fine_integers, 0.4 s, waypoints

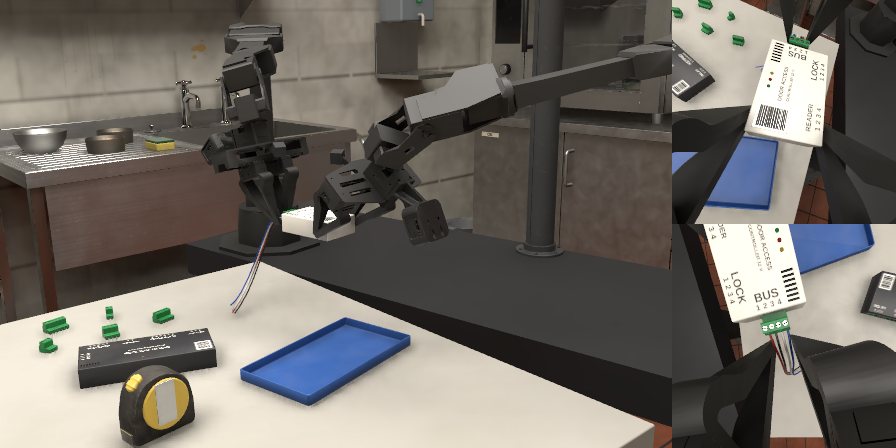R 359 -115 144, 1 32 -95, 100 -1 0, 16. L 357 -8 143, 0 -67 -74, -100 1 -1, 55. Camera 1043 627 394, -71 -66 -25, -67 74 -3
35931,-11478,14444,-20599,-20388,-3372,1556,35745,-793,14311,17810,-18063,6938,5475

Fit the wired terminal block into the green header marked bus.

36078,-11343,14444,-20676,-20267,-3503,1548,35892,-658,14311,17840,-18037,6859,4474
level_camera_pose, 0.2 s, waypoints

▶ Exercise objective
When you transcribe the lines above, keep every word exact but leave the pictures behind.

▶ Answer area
fine_integers, 0.4 s, waypoints

R 359 -115 144, 1 32 -95, 100 -1 0, 16. L 357 -8 143, 0 -67 -74, -100 1 -1, 55. Camera 1043 627 394, -71 -66 -25, -67 74 -3
35931,-11478,14444,-20599,-20388,-3372,1556,35745,-793,14311,17810,-18063,6938,5475

Fit the wired terminal block into the green header marked bus.

36078,-11343,14444,-20676,-20267,-3503,1548,35892,-658,14311,17840,-18037,6859,4474
level_camera_pose, 0.2 s, waypoints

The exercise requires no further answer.